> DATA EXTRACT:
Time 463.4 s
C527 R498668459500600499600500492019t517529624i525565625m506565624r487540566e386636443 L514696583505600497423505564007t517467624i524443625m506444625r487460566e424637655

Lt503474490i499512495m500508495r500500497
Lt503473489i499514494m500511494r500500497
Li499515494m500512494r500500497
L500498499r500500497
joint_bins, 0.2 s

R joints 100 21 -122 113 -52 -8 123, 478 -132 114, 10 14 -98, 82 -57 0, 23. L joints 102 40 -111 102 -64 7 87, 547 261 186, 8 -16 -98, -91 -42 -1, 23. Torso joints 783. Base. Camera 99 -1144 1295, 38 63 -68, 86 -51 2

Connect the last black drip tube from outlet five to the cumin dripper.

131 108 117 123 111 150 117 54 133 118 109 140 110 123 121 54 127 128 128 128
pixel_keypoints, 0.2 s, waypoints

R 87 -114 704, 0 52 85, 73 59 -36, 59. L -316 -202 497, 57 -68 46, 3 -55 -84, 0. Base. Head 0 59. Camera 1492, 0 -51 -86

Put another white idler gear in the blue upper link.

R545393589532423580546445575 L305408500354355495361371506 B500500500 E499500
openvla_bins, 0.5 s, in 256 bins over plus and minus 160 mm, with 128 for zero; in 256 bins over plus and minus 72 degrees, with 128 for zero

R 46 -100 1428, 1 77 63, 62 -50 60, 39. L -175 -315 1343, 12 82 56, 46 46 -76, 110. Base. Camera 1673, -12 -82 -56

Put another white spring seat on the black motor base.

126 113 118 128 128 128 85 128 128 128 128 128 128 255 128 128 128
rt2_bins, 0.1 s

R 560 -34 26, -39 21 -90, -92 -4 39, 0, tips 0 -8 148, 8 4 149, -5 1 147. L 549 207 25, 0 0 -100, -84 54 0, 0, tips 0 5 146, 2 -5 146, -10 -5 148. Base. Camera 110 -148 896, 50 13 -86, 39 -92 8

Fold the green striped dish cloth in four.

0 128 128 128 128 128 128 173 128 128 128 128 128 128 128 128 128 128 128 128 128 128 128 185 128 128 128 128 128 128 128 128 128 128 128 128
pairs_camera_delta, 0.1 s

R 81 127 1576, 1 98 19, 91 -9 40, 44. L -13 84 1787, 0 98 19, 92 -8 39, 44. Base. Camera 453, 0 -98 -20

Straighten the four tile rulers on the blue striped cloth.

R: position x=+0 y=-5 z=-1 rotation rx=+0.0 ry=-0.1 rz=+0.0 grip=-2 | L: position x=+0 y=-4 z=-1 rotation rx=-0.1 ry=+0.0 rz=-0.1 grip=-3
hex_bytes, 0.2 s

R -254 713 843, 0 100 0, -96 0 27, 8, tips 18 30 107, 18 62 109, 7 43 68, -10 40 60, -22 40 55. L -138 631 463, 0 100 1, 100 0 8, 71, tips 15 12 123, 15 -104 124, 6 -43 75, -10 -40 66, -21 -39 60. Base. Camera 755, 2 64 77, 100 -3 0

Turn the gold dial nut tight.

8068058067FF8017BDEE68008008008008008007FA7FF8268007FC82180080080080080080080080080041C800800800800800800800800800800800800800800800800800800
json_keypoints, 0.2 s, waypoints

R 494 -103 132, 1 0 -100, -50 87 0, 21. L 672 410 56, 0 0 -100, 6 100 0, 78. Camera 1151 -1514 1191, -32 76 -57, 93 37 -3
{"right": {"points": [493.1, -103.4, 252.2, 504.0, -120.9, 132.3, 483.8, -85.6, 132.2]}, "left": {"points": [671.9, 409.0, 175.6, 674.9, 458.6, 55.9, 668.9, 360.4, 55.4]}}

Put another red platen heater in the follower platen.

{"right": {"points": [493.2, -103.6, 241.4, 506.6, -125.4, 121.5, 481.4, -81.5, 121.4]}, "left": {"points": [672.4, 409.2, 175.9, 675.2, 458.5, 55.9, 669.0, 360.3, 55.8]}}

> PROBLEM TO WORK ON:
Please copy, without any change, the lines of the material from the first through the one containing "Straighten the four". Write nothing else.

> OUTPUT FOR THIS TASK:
Time 463.4 s
C527 R498668459500600499600500492019t517529624i525565625m506565624r487540566e386636443 L514696583505600497423505564007t517467624i524443625m506444625r487460566e424637655

Lt503474490i499512495m500508495r500500497
Lt503473489i499514494m500511494r500500497
Li499515494m500512494r500500497
L500498499r500500497
joint_bins, 0.2 s

R joints 100 21 -122 113 -52 -8 123, 478 -132 114, 10 14 -98, 82 -57 0, 23. L joints 102 40 -111 102 -64 7 87, 547 261 186, 8 -16 -98, -91 -42 -1, 23. Torso joints 783. Base. Camera 99 -1144 1295, 38 63 -68, 86 -51 2

Connect the last black drip tube from outlet five to the cumin dripper.

131 108 117 123 111 150 117 54 133 118 109 140 110 123 121 54 127 128 128 128
pixel_keypoints, 0.2 s, waypoints

R 87 -114 704, 0 52 85, 73 59 -36, 59. L -316 -202 497, 57 -68 46, 3 -55 -84, 0. Base. Head 0 59. Camera 1492, 0 -51 -86

Put another white idler gear in the blue upper link.

R545393589532423580546445575 L305408500354355495361371506 B500500500 E499500
openvla_bins, 0.5 s, in 256 bins over plus and minus 160 mm, with 128 for zero; in 256 bins over plus and minus 72 degrees, with 128 for zero

R 46 -100 1428, 1 77 63, 62 -50 60, 39. L -175 -315 1343, 12 82 56, 46 46 -76, 110. Base. Camera 1673, -12 -82 -56

Put another white spring seat on the black motor base.

126 113 118 128 128 128 85 128 128 128 128 128 128 255 128 128 128
rt2_bins, 0.1 s

R 560 -34 26, -39 21 -90, -92 -4 39, 0, tips 0 -8 148, 8 4 149, -5 1 147. L 549 207 25, 0 0 -100, -84 54 0, 0, tips 0 5 146, 2 -5 146, -10 -5 148. Base. Camera 110 -148 896, 50 13 -86, 39 -92 8

Fold the green striped dish cloth in four.

0 128 128 128 128 128 128 173 128 128 128 128 128 128 128 128 128 128 128 128 128 128 128 185 128 128 128 128 128 128 128 128 128 128 128 128
pairs_camera_delta, 0.1 s

R 81 127 1576, 1 98 19, 91 -9 40, 44. L -13 84 1787, 0 98 19, 92 -8 39, 44. Base. Camera 453, 0 -98 -20

Straighten the four tile rulers on the blue striped cloth.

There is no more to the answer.